Wir haben feierlich geschworen, dass wir verflucht sein sollen: Wtl. „Wir haben uns selbst mit einem Fluch verflucht“. (Siehe Anm. zu Apg 23:12.)

haben geschworen, dass sie verflucht sein sollen: Wtl. „haben sich selbst mit einem Fluch belegt“. (Siehe Anm. zu Apg 23:12.)

heute Nacht zur 3. Stunde: Gerechnet von Sonnenuntergang an, also gegen 21 Uhr. Die Schreiber der Christlichen Griechischen Schriften geben die Zeit der zwölf Nachtstunden gewöhnlich in „Wachen“ an und orientieren sich dabei an der Zeiteinteilung, die bei den Griechen und Römern üblich war (Luk 12:38; siehe Anm. zu Mat 14:25; Mar 6:48). Das ist die einzige Stelle, wo auf eine spezielle Stunde in der Nacht Bezug genommen wird. (Vgl. Apg 16:25, 33; siehe Anm. zu Mar 13:35.)

Claudius Lysias an Seine Exzellenz, den Statthalter Felix: Grüße!: In der Antike war das eine übliche Einleitung in Briefen. Zuerst wurde der Schreiber genannt, dann der Adressat und danach folgte eine Grußformel. Als Gruß verwendete man oft das griechische Verb cháirō (wtl. „sich freuen“), das so viel ausdrückt wie: „Hoffentlich geht es dir (euch) gut!“ Dieser Gruß taucht auch häufig in außerbiblischen Papyrusbriefen auf. Im vorliegenden Kontext ist „Grüße!“ eine angemessene Wiedergabe für cháirō. In Apg 15:23 und Jak 1:1 findet man eine ähnliche Briefeinleitung. (Siehe Anm. zu Apg 15:23.)

Römer: D. h. ein römischer Staatsbürger. (Siehe Anm. zu Apg 16:37; 22:25.)
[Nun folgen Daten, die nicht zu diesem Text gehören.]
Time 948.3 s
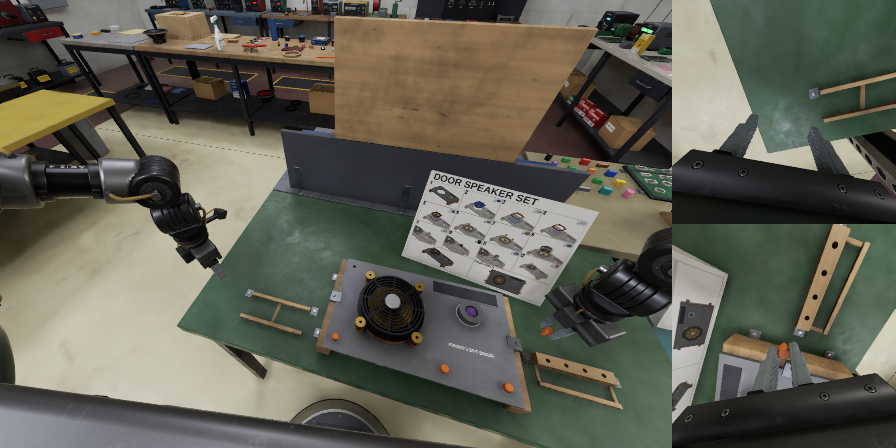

Palast: Oder „Prätorium“. In den Evangelien und der Apostelgeschichte bezeichnet der griechische Ausdruck praitṓrion (von dem lateinischen praetorium) einen Palast oder eine Residenz. Ursprünglich wurde nur das Zelt der Militärbefehlshaber Prätorium genannt, mit der Zeit wandte man diesen Ausdruck aber auch auf die Residenz der Provinzstatthalter an. Hier bezieht sich praitṓrion auf einen Palast in Cäsarea, der von Herodes dem Großen erbaut wurde. Um 56 u. Z. – als sich die im vorliegenden Kapitel geschilderten Ereignisse abspielten – diente er als Residenz des römischen Statthalters. (Siehe Anm. zu Mat 27:27.)

Medien

Römische Speere
Römische Speere

Zur Standardausrüstung römischer Soldaten gehörten Wurfspieße und Stichwaffen mit langem Schaft. Das pilum (1) war so konstruiert, dass es sein Ziel durchdringen konnte. Wegen seines Gewichts konnte man das pilum zwar nicht so weit werfen, dafür konnte man damit aber einen Schild oder eine Rüstung durchbohren. Das pilum war in der Regel eine Waffe der römischen Legionäre. Es gab auch einfachere Speere mit einem hölzernen Schaft und einer schmiedeeisernen Spitze (2). Fußsoldaten der Hilfstruppen trugen manchmal einen oder mehrere solcher Speere bei sich. Es lässt sich nicht genau sagen, welche Art Speer man Jesus in die Seite stieß.